また、昼休み時間に卒業懇談会の実行委員が集まり、前回打ち合わせ時に発表漏れとなった会場班の進捗を石田さんより説明して貰った。さらに、今回の学園祭でクラブ活動の発表が各部長からあったため、石田さんから卒業懇談会では外そうと提案があった。懇談会の限られた時間取りから、実行委員全員が了承する。
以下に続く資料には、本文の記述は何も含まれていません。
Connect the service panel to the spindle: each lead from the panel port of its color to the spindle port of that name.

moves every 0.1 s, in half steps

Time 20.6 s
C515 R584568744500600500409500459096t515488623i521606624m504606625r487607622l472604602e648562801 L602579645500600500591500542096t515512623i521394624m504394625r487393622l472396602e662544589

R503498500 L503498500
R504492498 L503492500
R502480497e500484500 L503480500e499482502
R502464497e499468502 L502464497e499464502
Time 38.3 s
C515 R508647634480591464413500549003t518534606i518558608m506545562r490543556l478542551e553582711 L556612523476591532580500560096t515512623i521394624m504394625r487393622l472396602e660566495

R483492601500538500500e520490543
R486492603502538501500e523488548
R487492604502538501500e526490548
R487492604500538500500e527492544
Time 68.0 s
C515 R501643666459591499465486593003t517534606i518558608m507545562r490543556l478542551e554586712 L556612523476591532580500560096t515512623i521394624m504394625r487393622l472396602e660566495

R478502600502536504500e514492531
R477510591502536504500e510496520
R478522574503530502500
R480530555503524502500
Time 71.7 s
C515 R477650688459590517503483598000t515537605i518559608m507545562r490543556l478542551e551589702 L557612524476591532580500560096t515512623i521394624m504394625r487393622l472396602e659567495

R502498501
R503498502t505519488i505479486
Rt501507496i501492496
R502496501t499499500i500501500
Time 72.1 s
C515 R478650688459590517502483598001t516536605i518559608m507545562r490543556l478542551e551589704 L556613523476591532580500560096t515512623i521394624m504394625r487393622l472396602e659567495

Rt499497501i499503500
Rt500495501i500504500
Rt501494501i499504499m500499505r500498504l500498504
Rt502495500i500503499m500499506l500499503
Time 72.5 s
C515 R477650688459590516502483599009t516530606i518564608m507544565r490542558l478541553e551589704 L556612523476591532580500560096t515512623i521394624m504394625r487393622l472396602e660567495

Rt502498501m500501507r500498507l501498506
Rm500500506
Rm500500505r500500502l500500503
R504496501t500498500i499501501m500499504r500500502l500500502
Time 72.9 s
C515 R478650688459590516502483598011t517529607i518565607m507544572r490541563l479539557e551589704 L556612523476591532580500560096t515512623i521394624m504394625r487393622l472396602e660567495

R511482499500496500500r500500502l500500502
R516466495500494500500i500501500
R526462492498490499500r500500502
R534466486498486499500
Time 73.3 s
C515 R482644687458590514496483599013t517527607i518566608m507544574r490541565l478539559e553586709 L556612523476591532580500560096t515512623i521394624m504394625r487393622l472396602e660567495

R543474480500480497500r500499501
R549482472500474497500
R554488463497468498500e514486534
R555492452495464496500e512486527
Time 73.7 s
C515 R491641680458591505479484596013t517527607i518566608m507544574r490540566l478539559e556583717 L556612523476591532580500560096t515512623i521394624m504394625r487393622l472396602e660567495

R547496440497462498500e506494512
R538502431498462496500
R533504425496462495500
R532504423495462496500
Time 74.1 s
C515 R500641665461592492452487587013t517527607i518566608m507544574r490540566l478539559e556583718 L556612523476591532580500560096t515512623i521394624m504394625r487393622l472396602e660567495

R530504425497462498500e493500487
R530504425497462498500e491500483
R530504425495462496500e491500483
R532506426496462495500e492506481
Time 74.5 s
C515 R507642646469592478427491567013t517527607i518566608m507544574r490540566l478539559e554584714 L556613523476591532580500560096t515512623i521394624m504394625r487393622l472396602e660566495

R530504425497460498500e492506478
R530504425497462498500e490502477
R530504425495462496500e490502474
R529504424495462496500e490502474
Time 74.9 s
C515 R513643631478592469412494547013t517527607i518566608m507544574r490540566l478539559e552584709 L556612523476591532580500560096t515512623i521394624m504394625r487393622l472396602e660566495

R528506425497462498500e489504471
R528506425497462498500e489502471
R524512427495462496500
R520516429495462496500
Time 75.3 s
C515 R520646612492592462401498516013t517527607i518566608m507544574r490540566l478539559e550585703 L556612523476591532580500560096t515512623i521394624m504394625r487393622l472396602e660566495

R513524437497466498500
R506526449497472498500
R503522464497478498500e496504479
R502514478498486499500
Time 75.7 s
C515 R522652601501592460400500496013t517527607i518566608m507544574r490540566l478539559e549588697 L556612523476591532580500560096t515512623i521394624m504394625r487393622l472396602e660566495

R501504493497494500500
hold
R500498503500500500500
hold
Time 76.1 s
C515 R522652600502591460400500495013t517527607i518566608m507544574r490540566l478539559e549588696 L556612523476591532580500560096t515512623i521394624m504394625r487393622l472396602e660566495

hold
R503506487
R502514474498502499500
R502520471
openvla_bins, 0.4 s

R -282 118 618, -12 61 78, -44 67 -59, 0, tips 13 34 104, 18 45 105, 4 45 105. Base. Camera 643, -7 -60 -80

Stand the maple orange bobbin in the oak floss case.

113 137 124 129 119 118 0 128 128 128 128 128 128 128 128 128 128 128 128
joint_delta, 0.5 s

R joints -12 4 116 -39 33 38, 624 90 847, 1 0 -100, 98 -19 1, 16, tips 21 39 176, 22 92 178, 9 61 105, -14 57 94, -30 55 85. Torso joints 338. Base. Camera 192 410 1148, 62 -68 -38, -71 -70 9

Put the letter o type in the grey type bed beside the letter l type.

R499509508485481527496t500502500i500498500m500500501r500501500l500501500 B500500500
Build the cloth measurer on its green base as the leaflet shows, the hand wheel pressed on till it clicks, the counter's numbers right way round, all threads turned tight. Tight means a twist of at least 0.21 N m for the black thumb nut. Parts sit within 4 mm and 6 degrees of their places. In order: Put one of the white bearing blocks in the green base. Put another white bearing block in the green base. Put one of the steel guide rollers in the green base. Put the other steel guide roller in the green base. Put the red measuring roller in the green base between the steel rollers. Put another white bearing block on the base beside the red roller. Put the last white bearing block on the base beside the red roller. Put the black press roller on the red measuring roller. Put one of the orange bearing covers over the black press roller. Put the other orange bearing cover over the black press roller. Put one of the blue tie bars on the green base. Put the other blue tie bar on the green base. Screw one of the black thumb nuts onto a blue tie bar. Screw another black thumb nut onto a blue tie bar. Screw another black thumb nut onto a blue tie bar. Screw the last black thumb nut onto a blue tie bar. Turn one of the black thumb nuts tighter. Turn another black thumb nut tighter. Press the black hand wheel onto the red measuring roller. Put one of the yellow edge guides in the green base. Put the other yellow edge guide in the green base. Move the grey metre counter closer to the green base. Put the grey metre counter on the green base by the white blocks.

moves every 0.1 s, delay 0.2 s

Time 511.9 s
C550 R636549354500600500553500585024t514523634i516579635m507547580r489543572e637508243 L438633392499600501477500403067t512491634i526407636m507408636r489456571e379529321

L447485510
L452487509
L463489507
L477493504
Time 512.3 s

この学園祭が終了すると、卒コン実行スケジュールも第三クールが始まるため、次の授業日である十一月十七日の昼休みに、一、九班全体の打ち合わせを行なうことを、実行委員長より提案された。これは、学園祭が区切りと捉えて、卒業懇談会の準備を進めてきており、ここからがいよいよ本番まで本格的な準備に入るからだ。それゆえ全員に徹底することが必要と、改めて全体打ち合わせを行い、意識の徹底と高揚を図るため組んだものである。いかんせ、我らシニアにとっては、大事なことが終わると、若者とは違って直ぐに意識を変えることが難しい。そんな傾向があるため、必然的に切り替えのインパクトが必要になる。その目論みとして、次の授業日の昼休みに、再度卒業懇談会実施計画書を全員に配布し、全体打ち合わせを行なう次第である。